Pada awal 2024, Direktur Jenderal WHO, Tedros Adhanom Ghebreyesus, mengakui bahwa pembahasan tentang perjanjian pandemi terhambat oleh berita palsu dan teori konspirasi di media sosial.
Namun, ia menegaskan bahwa perjanjian ini merupakan tawaran solusi baru untuk masalah baru di masa depan. Negara-negara Eropa dan Afrika telah menyatakan dukungan mereka, dengan fokus pada pendanaan dan akses terhadap penanggulangan pandemi.
Indonesia, sementara itu, tampaknya condong untuk mendukung perjanjian ini. Menteri Luar Negeri Retno L.P. Marsudi menyatakan dukungannya dalam sebuah forum pada Oktober 2021.
Meskipun begitu, masih ada waktu untuk mengevaluasi lebih lanjut konsekuensi dan keterlibatan Indonesia dalam perjanjian ini. Kementerian Kesehatan RI perlu mempertimbangkan dengan cermat berbagai aspek dalam jangka panjang.
Sejauh ini, pembicaraan terkait pandemic treaty tampaknya belum menjadi perhatian besar di Indonesia.
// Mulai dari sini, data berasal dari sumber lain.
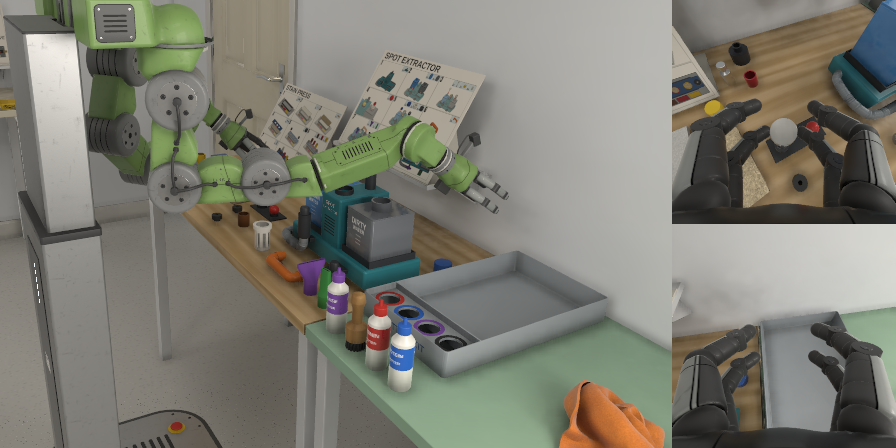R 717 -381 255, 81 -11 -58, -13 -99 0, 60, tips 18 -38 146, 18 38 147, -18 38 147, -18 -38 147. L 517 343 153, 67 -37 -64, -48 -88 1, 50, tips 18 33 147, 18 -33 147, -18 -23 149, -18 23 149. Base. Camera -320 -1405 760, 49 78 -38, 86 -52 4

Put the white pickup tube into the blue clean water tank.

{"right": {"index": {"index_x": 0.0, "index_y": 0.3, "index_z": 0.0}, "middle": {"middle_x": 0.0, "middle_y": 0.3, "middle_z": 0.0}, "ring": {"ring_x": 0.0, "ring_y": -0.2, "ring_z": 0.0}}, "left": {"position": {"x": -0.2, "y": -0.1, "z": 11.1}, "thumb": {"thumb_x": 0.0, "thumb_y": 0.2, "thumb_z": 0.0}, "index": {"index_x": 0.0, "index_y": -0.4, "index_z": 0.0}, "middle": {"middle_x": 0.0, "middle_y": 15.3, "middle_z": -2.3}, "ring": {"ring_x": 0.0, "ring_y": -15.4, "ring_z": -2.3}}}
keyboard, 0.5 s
Bisa jadi karena publik dan lembaga pemerintahan masih berkutat pada proses jalannya sidang perkara perselisihan hasil pemilihan umum (PHPU).
Isu kontroversi pandemic treaty masih belum muncul di lini masa, sehingga berita bohong dan hoaks pun masih dapat diantisipasi.
Sesungguhnya, pandemic treaty memiliki misi luhur, yakni tidak hanya merespons pandemi, tetapi juga dapat mengatasi kesenjangan yang telah ada sebelumnya sebagai langkah kesiapsiagaan.
Dalam pandemic treaty, terdapat instrumen yang mencakup klausul untuk menjamin dan melindungi kepentingan tenaga kesehatan, serta perawatan di berbagai negara. Sistem kesehatan akan menjadi kuat dan tangguh hanya jika kepentingan pekerjanya dijamin.
Pemerintah Indonesia masih ada waktu kurang lebih sebulan untuk mengkaji lebih dalam terkait pandemic treaty, terutama konsekuensi serta kemampuan Indonesia untuk berpartisipasi di dalamnya. Lembaga pemerintah terkait, khususnya Kementerian Kesehatan RI, perlu menimbang berbagai aspek untuk jangka panjang.